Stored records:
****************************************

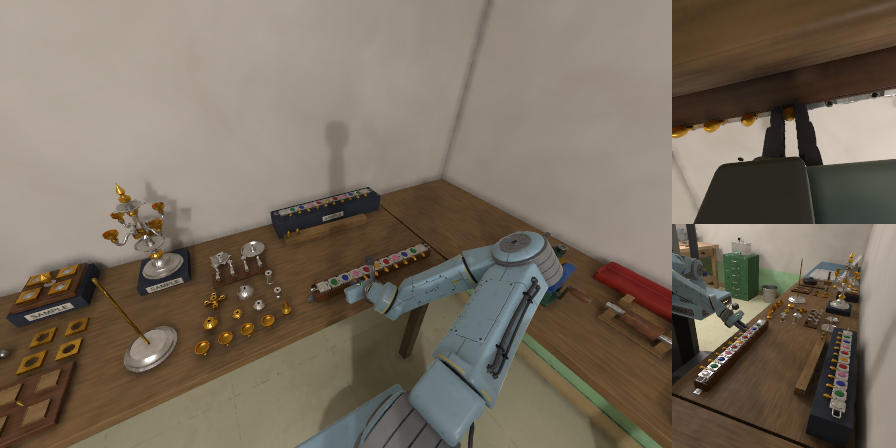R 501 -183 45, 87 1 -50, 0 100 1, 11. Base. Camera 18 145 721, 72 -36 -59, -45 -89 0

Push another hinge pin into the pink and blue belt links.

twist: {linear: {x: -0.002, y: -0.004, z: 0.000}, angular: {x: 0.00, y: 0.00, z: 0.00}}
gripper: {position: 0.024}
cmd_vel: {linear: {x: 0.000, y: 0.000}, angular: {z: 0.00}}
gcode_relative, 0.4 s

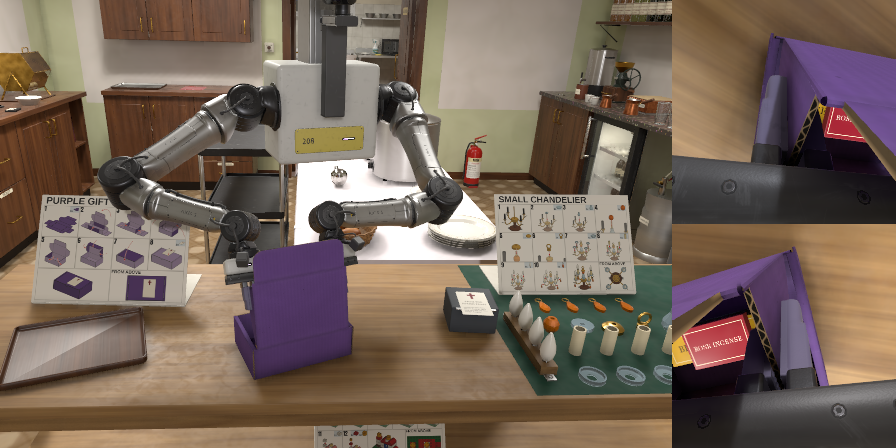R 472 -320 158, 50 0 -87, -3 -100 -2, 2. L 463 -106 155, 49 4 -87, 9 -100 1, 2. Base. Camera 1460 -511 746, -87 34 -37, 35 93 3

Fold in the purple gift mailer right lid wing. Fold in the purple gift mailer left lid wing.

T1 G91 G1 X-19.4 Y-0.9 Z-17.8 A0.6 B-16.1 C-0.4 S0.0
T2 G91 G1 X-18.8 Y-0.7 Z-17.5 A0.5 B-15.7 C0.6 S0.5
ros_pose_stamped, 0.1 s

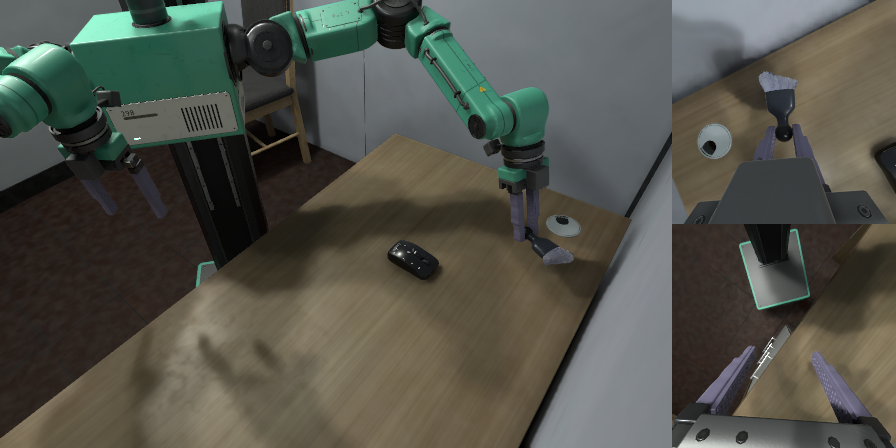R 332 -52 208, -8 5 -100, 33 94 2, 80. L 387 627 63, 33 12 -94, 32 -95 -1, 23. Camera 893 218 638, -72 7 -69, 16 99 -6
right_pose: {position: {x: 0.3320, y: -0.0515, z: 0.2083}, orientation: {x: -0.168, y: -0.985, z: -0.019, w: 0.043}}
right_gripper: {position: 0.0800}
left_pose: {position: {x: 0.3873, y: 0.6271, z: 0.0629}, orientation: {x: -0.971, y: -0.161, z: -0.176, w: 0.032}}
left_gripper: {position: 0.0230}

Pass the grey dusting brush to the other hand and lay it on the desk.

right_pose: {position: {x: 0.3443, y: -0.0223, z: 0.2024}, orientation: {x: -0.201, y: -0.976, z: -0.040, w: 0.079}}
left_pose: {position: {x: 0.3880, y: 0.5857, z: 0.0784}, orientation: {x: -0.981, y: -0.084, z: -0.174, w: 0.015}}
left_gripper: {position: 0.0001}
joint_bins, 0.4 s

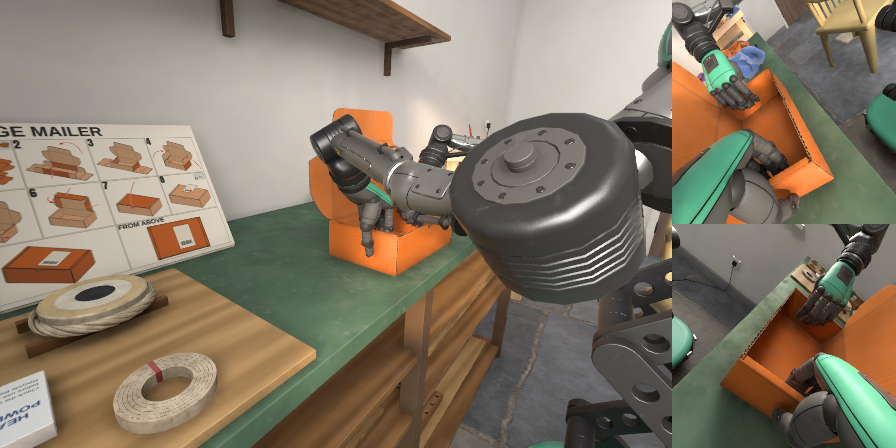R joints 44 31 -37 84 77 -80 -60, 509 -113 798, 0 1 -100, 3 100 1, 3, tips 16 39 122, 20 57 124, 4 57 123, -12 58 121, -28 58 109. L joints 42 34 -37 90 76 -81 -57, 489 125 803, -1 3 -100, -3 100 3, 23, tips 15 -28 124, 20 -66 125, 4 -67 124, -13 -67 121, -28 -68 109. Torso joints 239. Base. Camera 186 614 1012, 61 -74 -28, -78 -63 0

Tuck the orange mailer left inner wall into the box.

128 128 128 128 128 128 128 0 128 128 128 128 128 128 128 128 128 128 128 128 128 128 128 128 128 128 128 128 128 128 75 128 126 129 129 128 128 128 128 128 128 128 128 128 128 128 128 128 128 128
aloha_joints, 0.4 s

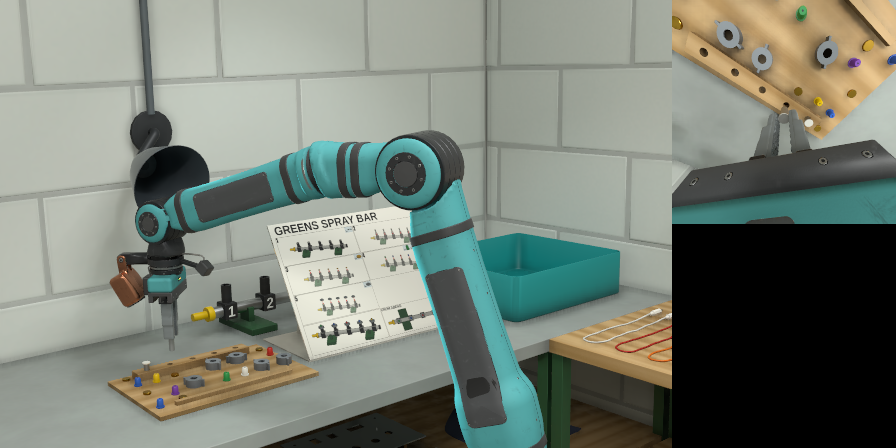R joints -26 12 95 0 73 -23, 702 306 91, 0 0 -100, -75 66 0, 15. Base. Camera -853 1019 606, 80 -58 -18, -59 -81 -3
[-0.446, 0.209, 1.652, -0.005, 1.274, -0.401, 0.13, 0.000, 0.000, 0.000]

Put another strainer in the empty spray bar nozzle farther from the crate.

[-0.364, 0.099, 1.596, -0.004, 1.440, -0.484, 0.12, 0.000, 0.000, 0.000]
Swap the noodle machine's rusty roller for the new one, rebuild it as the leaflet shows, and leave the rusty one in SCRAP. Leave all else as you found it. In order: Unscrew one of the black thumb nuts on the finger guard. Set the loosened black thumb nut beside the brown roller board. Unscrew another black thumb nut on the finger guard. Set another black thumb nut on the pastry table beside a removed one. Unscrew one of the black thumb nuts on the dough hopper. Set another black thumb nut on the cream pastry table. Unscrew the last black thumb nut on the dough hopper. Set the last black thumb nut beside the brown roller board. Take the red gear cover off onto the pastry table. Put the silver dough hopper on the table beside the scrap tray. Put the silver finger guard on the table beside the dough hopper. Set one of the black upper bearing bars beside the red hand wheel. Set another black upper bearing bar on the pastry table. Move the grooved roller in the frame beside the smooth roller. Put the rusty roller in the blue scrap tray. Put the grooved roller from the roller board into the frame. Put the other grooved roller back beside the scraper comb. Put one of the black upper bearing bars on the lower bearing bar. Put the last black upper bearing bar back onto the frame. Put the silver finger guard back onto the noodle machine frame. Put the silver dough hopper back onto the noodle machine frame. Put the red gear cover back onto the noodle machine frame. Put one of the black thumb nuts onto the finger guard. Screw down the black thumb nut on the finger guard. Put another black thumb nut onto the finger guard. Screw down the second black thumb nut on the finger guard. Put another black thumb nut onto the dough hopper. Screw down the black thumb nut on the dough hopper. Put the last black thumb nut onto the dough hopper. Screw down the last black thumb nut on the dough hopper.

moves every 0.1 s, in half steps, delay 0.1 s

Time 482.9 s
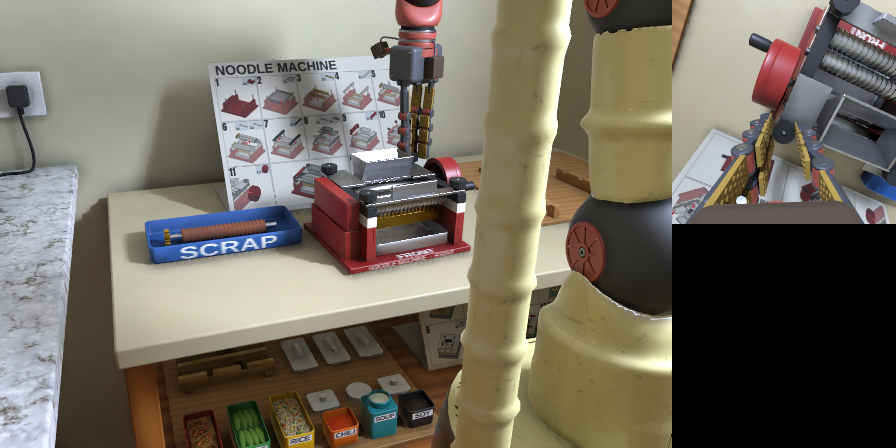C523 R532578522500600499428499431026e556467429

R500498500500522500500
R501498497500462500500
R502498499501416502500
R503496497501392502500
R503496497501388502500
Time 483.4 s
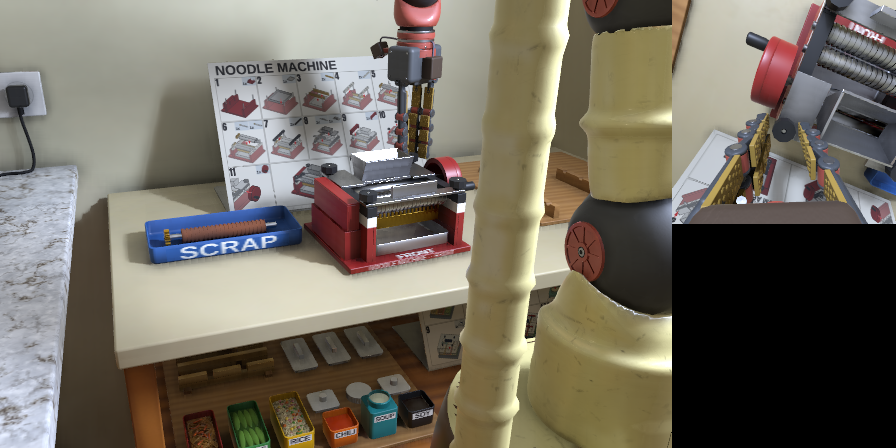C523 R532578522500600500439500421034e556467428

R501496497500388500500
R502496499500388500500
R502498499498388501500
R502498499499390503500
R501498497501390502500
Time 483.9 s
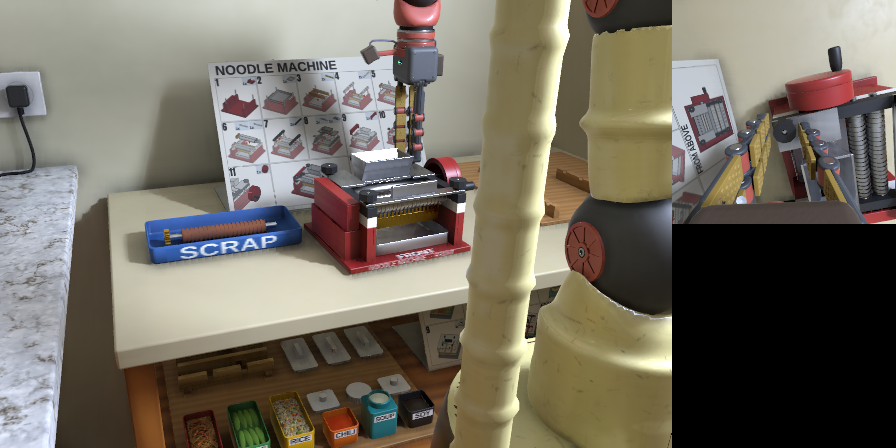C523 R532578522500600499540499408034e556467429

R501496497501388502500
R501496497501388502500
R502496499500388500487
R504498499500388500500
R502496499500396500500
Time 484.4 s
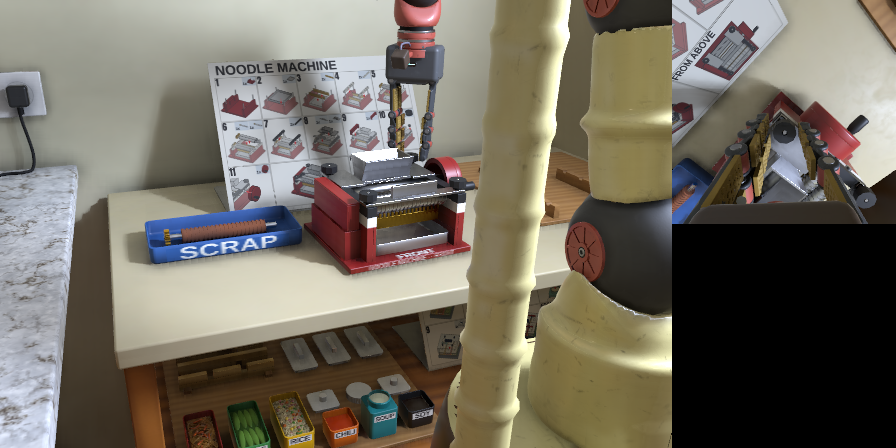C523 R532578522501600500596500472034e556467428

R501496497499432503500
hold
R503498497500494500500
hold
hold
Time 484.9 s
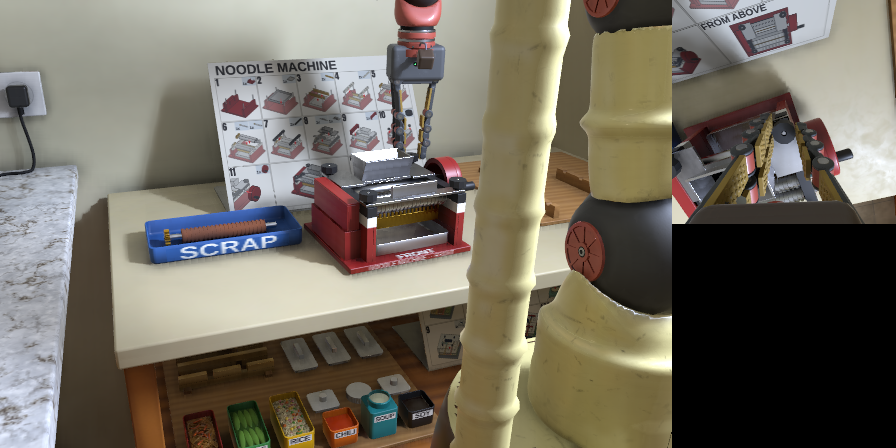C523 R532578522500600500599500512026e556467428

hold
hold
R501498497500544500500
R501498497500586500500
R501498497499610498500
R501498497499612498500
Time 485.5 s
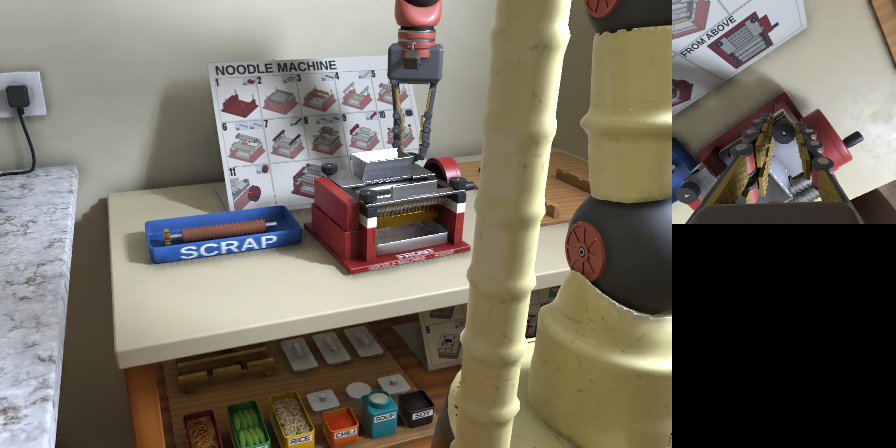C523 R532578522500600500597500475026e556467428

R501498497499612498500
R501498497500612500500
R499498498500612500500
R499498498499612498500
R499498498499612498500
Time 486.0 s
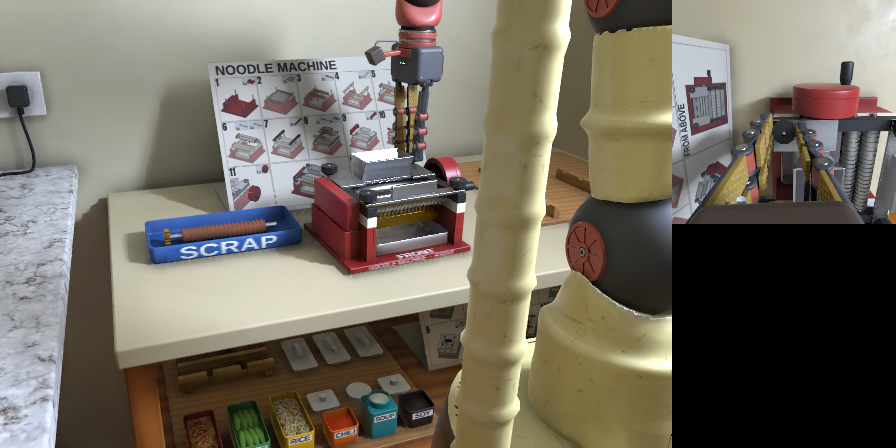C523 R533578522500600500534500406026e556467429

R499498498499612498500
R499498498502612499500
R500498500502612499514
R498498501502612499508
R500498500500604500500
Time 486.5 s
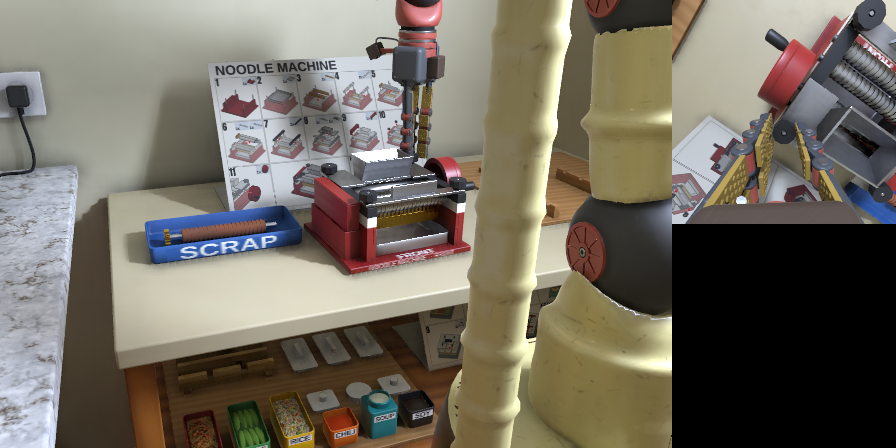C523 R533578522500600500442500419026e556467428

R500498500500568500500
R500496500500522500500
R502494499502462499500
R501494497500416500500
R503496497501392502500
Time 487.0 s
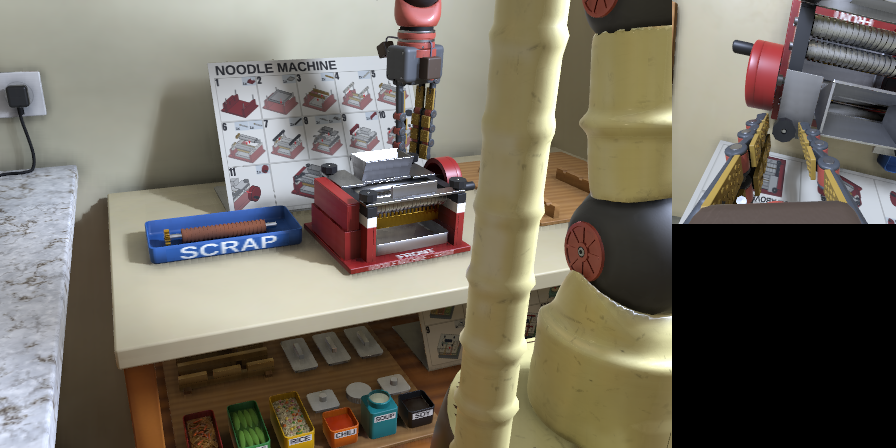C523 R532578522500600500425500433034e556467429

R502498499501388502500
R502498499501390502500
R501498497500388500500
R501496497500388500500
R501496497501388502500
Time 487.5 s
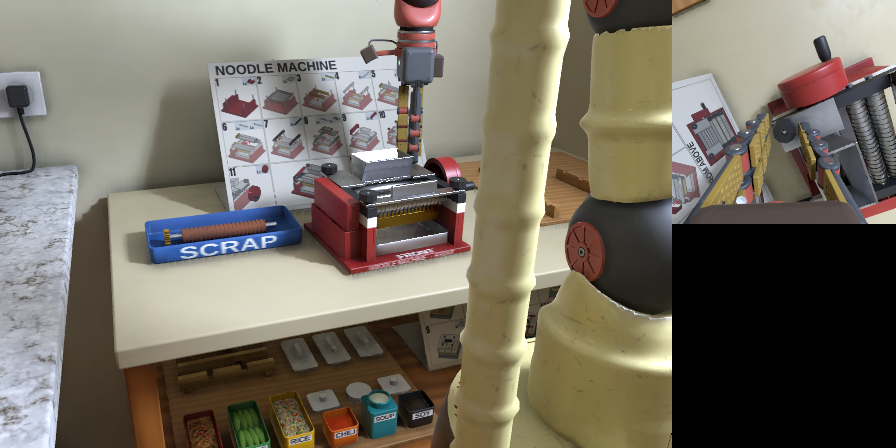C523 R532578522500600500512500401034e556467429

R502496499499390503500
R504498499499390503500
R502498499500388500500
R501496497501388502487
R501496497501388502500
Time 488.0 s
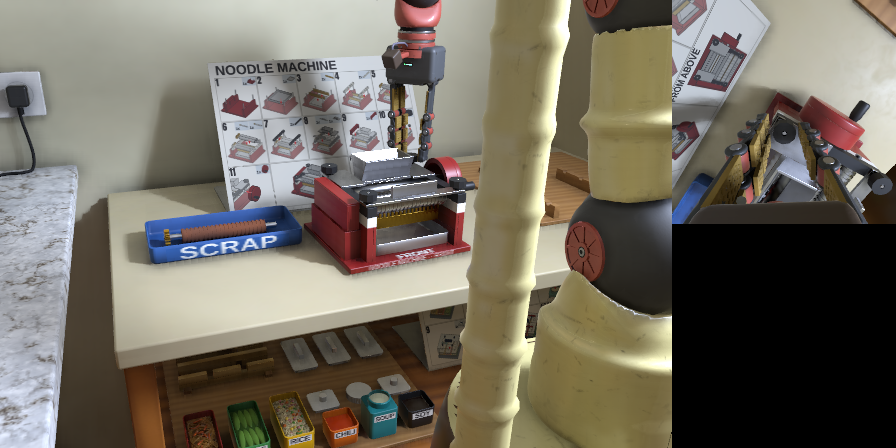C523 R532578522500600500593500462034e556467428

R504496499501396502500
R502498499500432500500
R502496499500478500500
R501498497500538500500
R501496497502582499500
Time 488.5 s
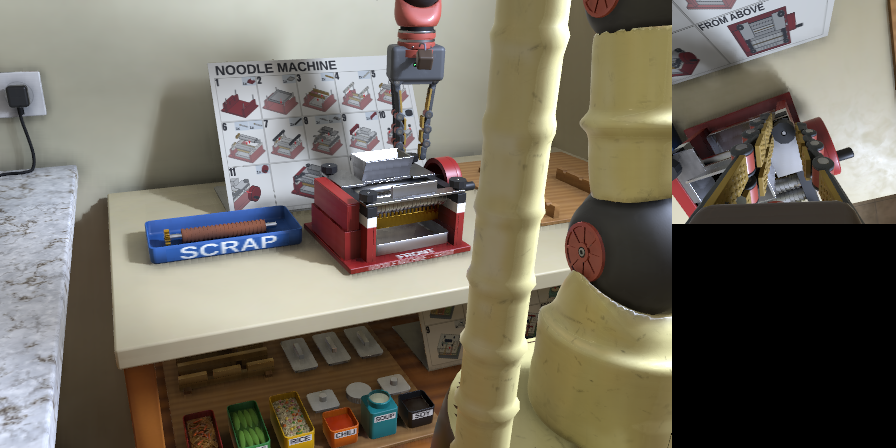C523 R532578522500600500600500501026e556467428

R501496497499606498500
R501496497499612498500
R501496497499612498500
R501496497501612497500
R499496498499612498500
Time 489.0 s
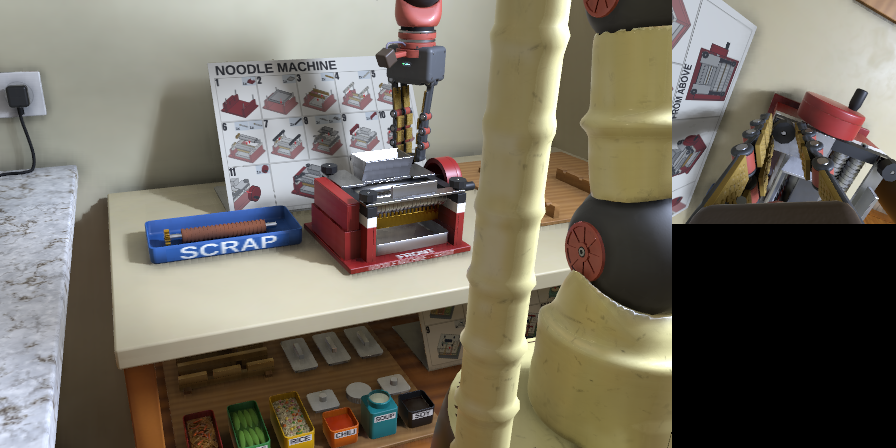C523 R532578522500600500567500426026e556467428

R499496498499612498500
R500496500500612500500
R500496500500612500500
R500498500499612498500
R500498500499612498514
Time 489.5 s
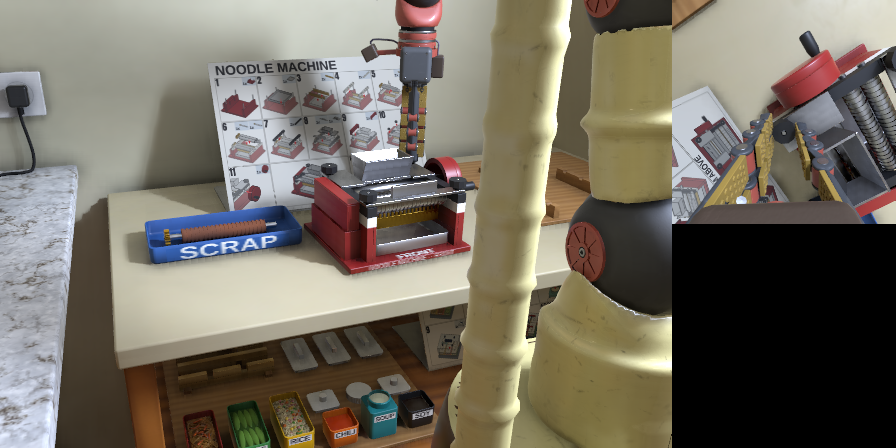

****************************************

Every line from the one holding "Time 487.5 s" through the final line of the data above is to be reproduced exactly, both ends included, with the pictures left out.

Time 487.5 s
C523 R532578522500600500512500401034e556467429

R502496499499390503500
R504498499499390503500
R502498499500388500500
R501496497501388502487
R501496497501388502500
Time 488.0 s
C523 R532578522500600500593500462034e556467428

R504496499501396502500
R502498499500432500500
R502496499500478500500
R501498497500538500500
R501496497502582499500
Time 488.5 s
C523 R532578522500600500600500501026e556467428

R501496497499606498500
R501496497499612498500
R501496497499612498500
R501496497501612497500
R499496498499612498500
Time 489.0 s
C523 R532578522500600500567500426026e556467428

R499496498499612498500
R500496500500612500500
R500496500500612500500
R500498500499612498500
R500498500499612498514
Time 489.5 s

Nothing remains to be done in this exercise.